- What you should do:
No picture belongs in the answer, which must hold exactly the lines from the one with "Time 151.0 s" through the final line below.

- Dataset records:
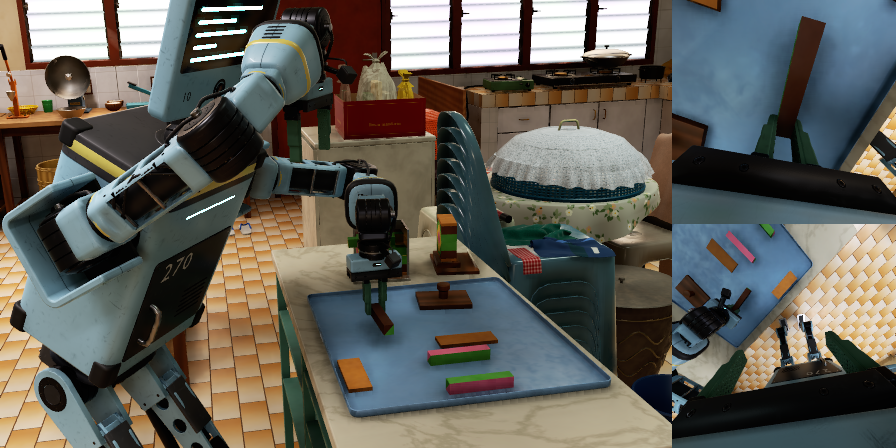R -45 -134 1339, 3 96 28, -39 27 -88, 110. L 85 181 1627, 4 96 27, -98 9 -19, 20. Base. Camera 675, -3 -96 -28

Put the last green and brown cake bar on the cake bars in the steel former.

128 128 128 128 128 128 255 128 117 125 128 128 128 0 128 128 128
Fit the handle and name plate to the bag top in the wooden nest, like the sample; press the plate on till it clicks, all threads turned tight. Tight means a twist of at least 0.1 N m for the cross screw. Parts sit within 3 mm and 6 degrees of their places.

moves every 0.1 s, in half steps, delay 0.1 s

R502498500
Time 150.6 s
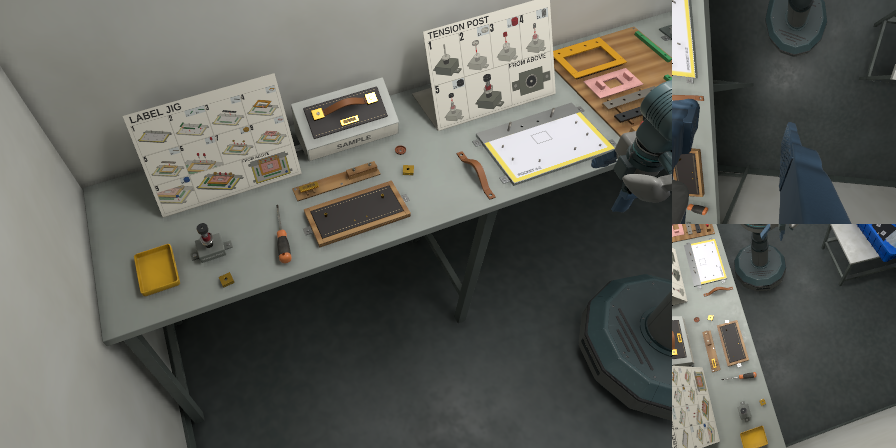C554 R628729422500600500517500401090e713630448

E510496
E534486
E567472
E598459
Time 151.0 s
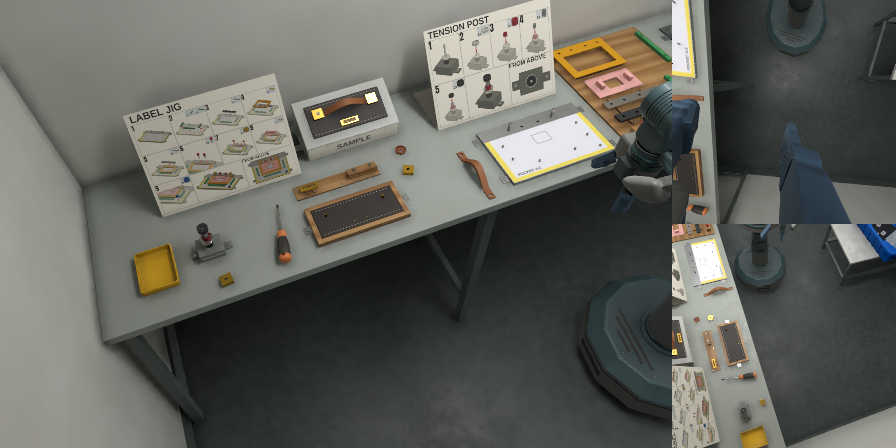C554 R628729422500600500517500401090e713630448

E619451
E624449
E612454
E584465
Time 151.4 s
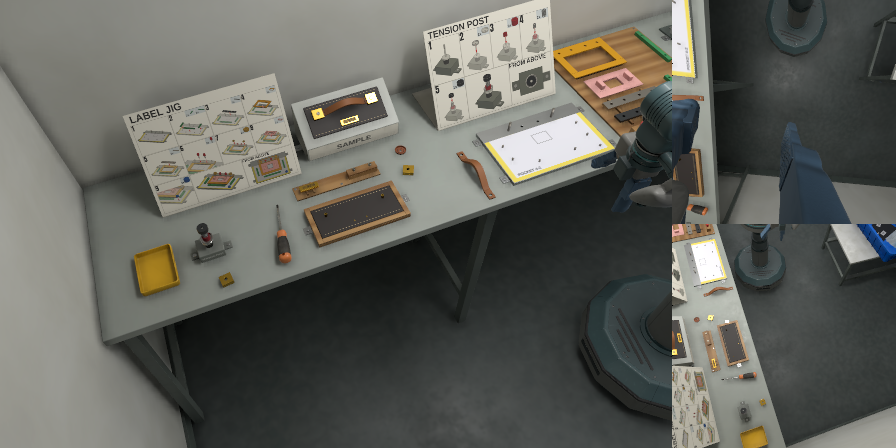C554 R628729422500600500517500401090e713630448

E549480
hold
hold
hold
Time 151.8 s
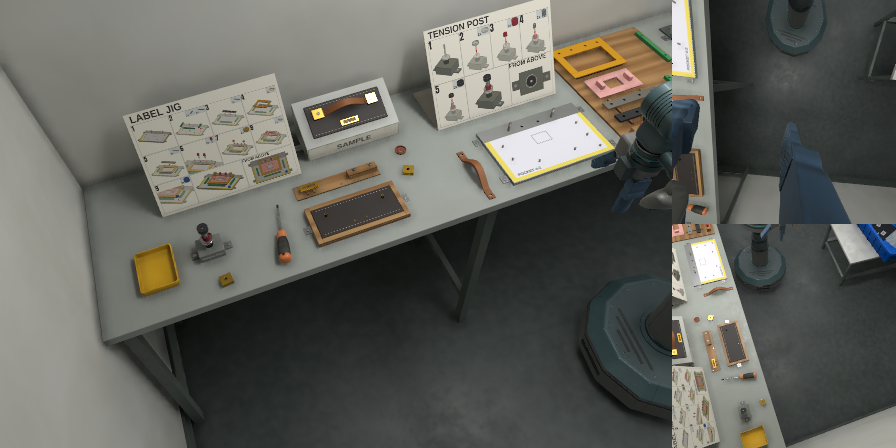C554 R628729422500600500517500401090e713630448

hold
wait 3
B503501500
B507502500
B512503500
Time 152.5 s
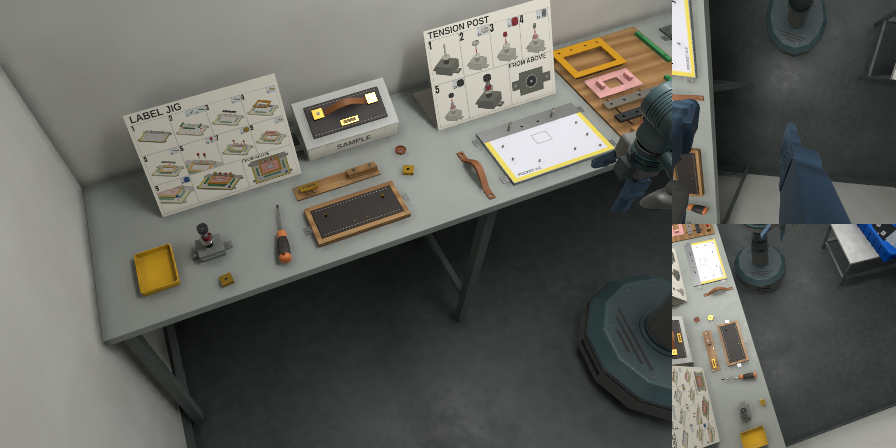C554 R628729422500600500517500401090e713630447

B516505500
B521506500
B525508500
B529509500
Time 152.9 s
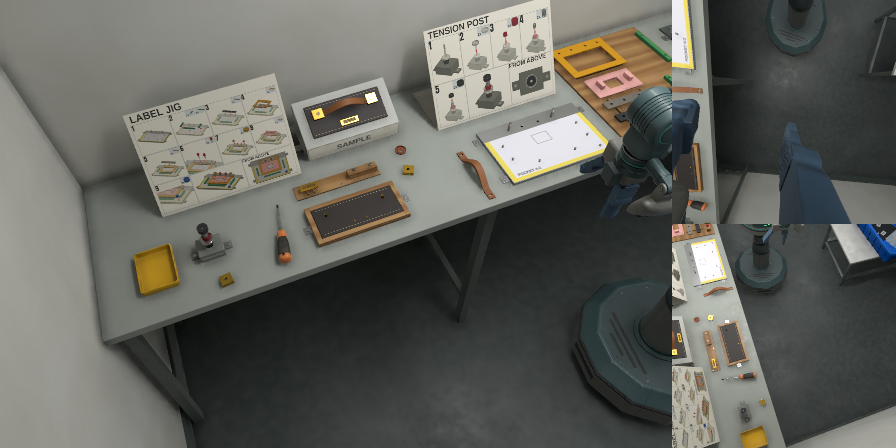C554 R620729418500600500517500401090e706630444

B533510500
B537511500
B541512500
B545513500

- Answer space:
Time 151.0 s
C554 R628729422500600500517500401090e713630448

E619451
E624449
E612454
E584465
Time 151.4 s
C554 R628729422500600500517500401090e713630448

E549480
hold
hold
hold
Time 151.8 s
C554 R628729422500600500517500401090e713630448

hold
wait 3
B503501500
B507502500
B512503500
Time 152.5 s
C554 R628729422500600500517500401090e713630447

B516505500
B521506500
B525508500
B529509500
Time 152.9 s
C554 R620729418500600500517500401090e706630444

B533510500
B537511500
B541512500
B545513500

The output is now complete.